Sunday 1 October 2017

Elisabeth Strout "My name is Lucy Barton" ovvero l'arte incantatoria dell'ovvio




Elizabeth Strout scrive bene, Elizabeth Strout sa scrivere, ha uno stile magico, poetico, incantatorio...e...e poi basta.
I contenuti? Non li vedo. Se ci sono, io non li vedo.
Il suo mi sembra un pensiero addomesticato, domato a non far male a non ferire, a non andare oltre la sensazione della malinconia degli attimi.

Anzi mi chiedo: in Elizabeth Strout vi è un pensiero?

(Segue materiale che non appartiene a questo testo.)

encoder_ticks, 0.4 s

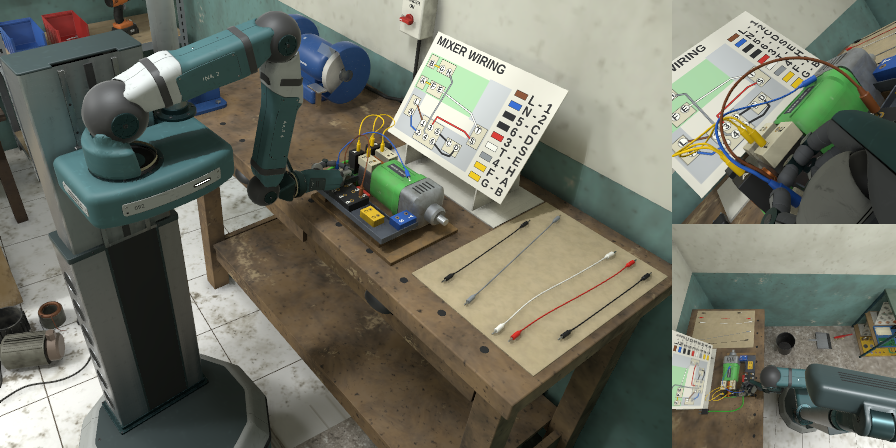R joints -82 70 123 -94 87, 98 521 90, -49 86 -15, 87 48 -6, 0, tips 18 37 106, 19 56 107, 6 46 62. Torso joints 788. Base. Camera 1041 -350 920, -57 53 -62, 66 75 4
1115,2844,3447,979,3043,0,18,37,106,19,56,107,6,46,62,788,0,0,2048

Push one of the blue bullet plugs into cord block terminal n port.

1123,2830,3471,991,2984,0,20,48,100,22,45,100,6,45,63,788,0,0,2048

Onestamente non lo vedo. Vedo belle contorsioni di frasi, talora al limite della comprensibilità, e in quelle contorsioni sembra annodarsi il massimo del suo pensiero oscuro.

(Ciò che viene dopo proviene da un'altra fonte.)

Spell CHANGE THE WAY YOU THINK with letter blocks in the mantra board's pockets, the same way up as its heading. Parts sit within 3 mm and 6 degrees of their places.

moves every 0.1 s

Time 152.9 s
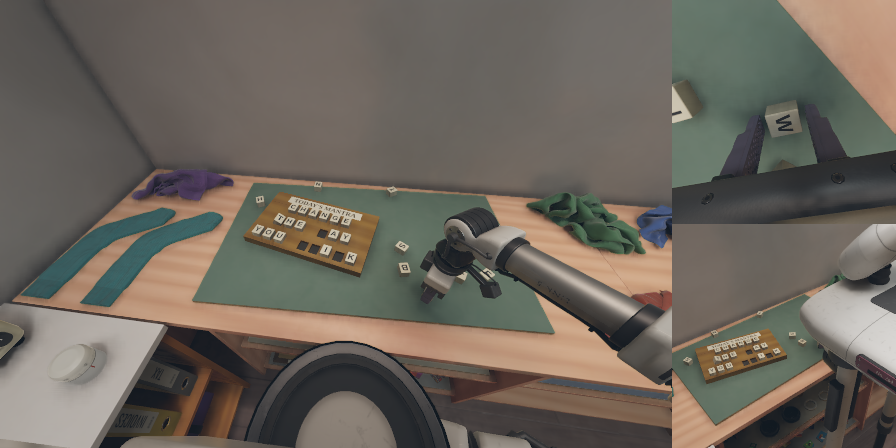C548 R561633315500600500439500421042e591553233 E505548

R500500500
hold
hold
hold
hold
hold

Per esempio vorrei che qualcuno mi spiegasse che profondità di pensiero si annidi in questa contorsione: "It's not my job to make readers know what's a narrative voice and not the private view of the author". L'autore si sdoppia? Da una parte l'autore e dall'altra una voce narrativa che non appartiene all'autore. E a chi appartiene?

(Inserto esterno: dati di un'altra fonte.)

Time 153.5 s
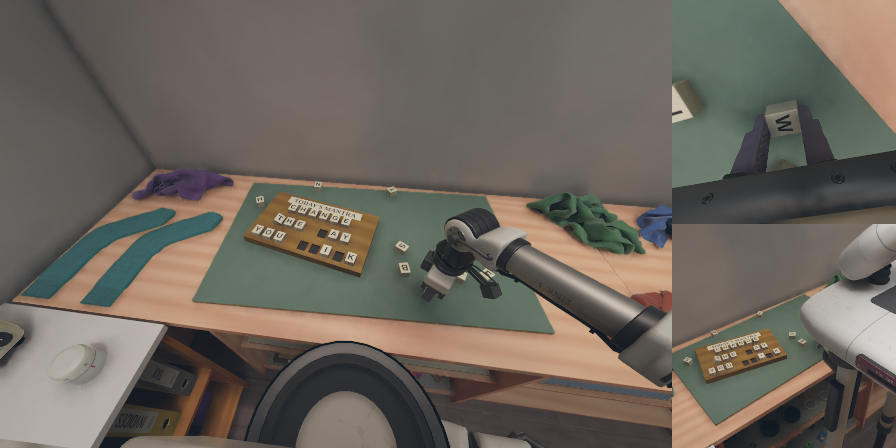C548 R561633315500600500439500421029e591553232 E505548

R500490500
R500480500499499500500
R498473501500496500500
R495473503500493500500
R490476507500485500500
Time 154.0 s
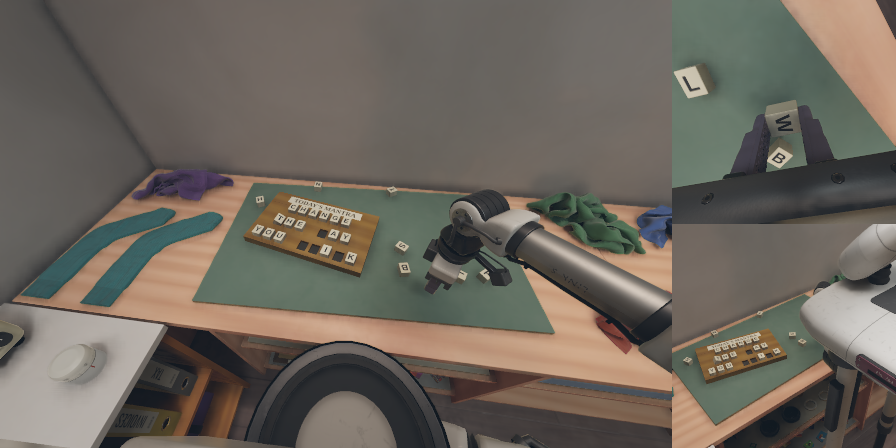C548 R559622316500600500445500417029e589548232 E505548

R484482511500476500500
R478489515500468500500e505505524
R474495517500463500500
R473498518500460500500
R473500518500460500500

Mi viene in mente che un giornalista diceva che si premiamo solo gli autori addomesticati, quelli che con bella voce non feriscono mai la realtà e i regimi che la controllano.
Mi viene in mente che ormai gli autori non questionano più i temi politici, sociali, economici ma si limitano a splendidi (qualche volta) esercizi di stile.
Ecco, Elizabeth Strout è un magnifico esempio di autore addomesticato, domato a dovere, a cui si permette di insegnare l'arte del dire in bel modo l'ovvietà della vita.